Senators Susan Collins of Maine, Lisa Murkowski of Alaska, and Shelley Moore Capito of West Virginia have said they can’t support the Senate’s latest plan, which is to repeal the ACA immediately but leave it active for two years while a replacement is worked out. (The previous bill would have replaced the ACA immediately, but couldn’t get the votes from senators who decried it as either too conservative or not conservative enough.) Without them, the party lacks the 51 votes it needs.
But the three women’s stance has sparked a noticeably nasty, misogynistic backlash. The Club for Growth and Tea Party Patriots, two conservative grassroots organizations, started a website called “Traitorous Republicans” that targets Capito and Murkowski, as well as Rob Portman, the Ohio Republican who has said he thinks full repeal could be bad for Ohioans. All three voted in 2015 for a previous bill to repeal the ACA without replacing it. (Collins did not, so isn’t listed on the site.)
All three women are also being targeted on Twitter, where they’ve been called “feminazis” and “RINOs” (for Republicans in Name Only), and derided for their looks, their hair, and even their voices.
Murkowski and Collins have said in the past they oppose the Republican reform proposal’s cuts to Planned Parenthood, which provides birth control and abortions in their mostly rural states. That seems to have prompted a particularly vivid attack from former Arkansas governor Mike Huckabee:
Capito and Collins don’t come up for reelection until 2020, and Murkowski until 2022. All three women are more popular than the president, according to the latest polls.

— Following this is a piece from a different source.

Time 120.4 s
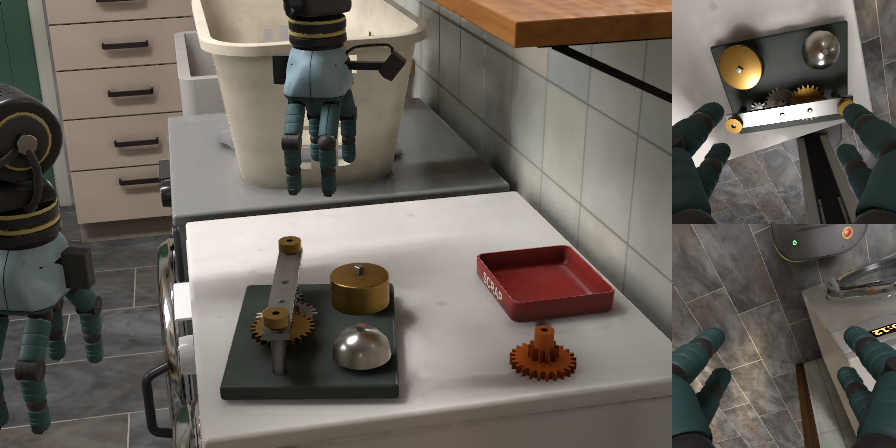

Far-right groups plan to keep up the pressure in coming days, hoping to change the women’s minds. For these senators, “there will be a ton of pressure from activists and constituents to not be a fraud,” said one Tea Party think tank staffer. “The phones won’t stop ringing,” he predicted.

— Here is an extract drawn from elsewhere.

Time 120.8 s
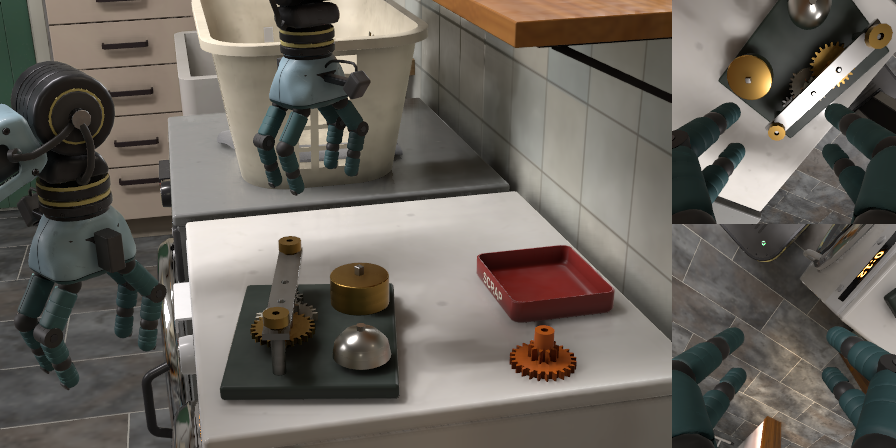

Murkowski’s office is getting hundreds of phone calls a day from her constituents about health care, a spokeswoman in Washington DC said on Wednesday, but they have been split between supporters of keeping and repealing Obamacare.
Just as the right is attacking the three women, the left is defending them. MomsRising, an activist group, plans to present all three with superhero capes at the Capitol this week. “We’re trying to send the message that Moms across the nation are backing them up,” said Donna Norton, a Moms Rising co-founder.